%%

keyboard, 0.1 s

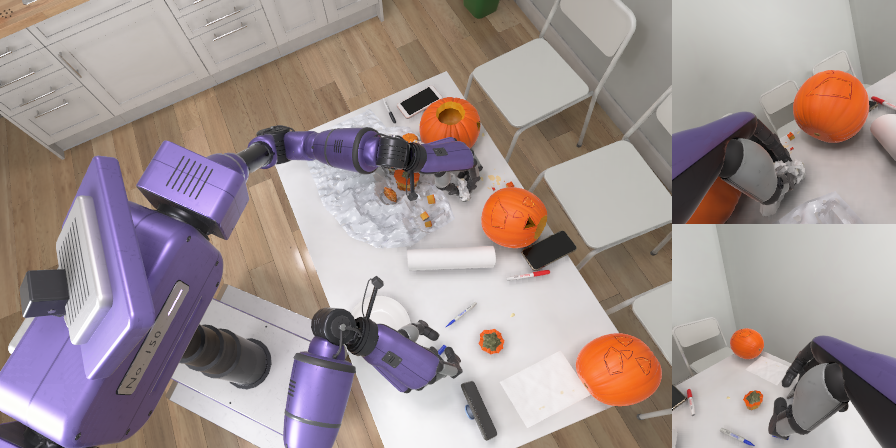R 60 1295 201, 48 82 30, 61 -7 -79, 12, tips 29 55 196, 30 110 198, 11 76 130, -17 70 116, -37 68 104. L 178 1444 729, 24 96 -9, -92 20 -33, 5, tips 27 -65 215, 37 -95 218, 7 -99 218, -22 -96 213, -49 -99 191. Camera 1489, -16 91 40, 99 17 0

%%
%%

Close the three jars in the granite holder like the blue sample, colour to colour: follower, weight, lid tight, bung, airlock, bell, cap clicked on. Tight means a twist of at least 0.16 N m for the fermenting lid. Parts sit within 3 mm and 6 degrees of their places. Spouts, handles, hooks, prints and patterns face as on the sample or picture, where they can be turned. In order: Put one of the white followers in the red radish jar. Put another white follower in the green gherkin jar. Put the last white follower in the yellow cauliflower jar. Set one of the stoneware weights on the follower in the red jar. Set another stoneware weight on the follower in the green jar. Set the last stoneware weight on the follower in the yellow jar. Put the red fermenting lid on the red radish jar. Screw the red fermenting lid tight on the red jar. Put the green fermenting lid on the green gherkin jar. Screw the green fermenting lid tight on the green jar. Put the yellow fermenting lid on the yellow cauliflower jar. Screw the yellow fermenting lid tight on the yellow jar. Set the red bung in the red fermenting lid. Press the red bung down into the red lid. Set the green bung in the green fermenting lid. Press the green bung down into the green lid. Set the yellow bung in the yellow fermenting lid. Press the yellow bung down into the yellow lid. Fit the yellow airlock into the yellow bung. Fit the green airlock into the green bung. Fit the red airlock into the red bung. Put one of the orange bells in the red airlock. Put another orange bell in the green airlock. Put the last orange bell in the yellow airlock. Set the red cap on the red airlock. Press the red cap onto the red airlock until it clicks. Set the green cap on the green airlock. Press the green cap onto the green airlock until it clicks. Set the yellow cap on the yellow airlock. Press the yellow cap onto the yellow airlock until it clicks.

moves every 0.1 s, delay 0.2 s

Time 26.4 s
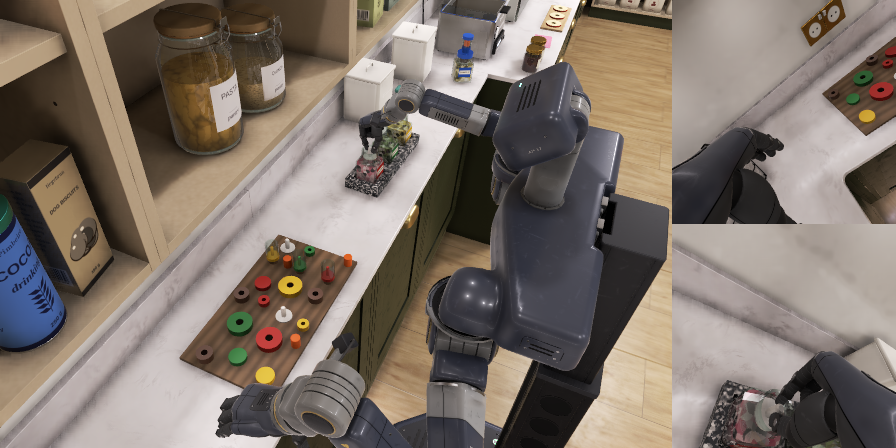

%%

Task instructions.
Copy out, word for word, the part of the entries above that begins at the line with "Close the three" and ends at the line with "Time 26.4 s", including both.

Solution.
Close the three jars in the granite holder like the blue sample, colour to colour: follower, weight, lid tight, bung, airlock, bell, cap clicked on. Tight means a twist of at least 0.16 N m for the fermenting lid. Parts sit within 3 mm and 6 degrees of their places. Spouts, handles, hooks, prints and patterns face as on the sample or picture, where they can be turned. In order: Put one of the white followers in the red radish jar. Put another white follower in the green gherkin jar. Put the last white follower in the yellow cauliflower jar. Set one of the stoneware weights on the follower in the red jar. Set another stoneware weight on the follower in the green jar. Set the last stoneware weight on the follower in the yellow jar. Put the red fermenting lid on the red radish jar. Screw the red fermenting lid tight on the red jar. Put the green fermenting lid on the green gherkin jar. Screw the green fermenting lid tight on the green jar. Put the yellow fermenting lid on the yellow cauliflower jar. Screw the yellow fermenting lid tight on the yellow jar. Set the red bung in the red fermenting lid. Press the red bung down into the red lid. Set the green bung in the green fermenting lid. Press the green bung down into the green lid. Set the yellow bung in the yellow fermenting lid. Press the yellow bung down into the yellow lid. Fit the yellow airlock into the yellow bung. Fit the green airlock into the green bung. Fit the red airlock into the red bung. Put one of the orange bells in the red airlock. Put another orange bell in the green airlock. Put the last orange bell in the yellow airlock. Set the red cap on the red airlock. Press the red cap onto the red airlock until it clicks. Set the green cap on the green airlock. Press the green cap onto the green airlock until it clicks. Set the yellow cap on the yellow airlock. Press the yellow cap onto the yellow airlock until it clicks.

moves every 0.1 s, delay 0.2 s

Time 26.4 s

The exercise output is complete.